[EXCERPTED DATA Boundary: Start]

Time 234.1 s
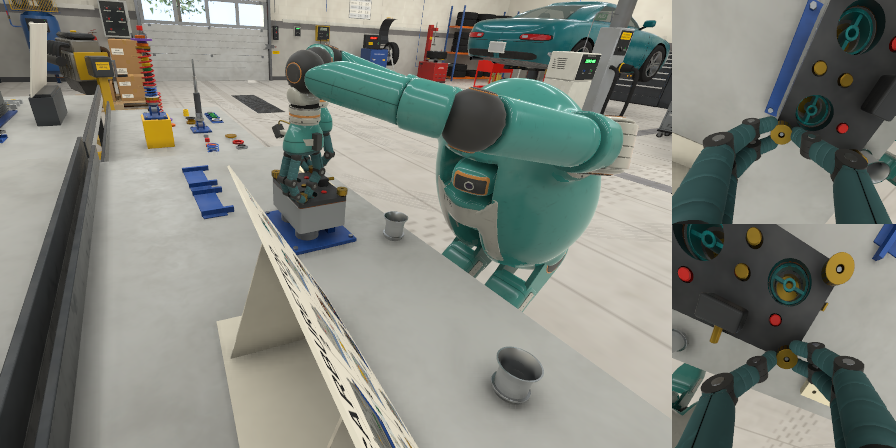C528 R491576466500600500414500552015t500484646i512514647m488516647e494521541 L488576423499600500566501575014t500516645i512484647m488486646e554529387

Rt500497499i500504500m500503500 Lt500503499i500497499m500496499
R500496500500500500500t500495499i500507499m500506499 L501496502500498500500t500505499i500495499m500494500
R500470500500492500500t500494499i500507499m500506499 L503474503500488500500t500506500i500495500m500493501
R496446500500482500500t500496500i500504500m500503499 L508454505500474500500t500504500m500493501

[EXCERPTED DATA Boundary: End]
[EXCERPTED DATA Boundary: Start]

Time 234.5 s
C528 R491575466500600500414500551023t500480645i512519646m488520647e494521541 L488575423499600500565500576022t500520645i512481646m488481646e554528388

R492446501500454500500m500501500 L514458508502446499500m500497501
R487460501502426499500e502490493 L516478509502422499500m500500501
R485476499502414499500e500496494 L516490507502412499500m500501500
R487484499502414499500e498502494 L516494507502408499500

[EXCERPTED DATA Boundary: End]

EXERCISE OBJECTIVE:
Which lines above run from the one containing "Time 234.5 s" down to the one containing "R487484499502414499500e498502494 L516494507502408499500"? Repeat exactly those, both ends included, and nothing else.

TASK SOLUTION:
Time 234.5 s
C528 R491575466500600500414500551023t500480645i512519646m488520647e494521541 L488575423499600500565500576022t500520645i512481646m488481646e554528388

R492446501500454500500m500501500 L514458508502446499500m500497501
R487460501502426499500e502490493 L516478509502422499500m500500501
R485476499502414499500e500496494 L516490507502412499500m500501500
R487484499502414499500e498502494 L516494507502408499500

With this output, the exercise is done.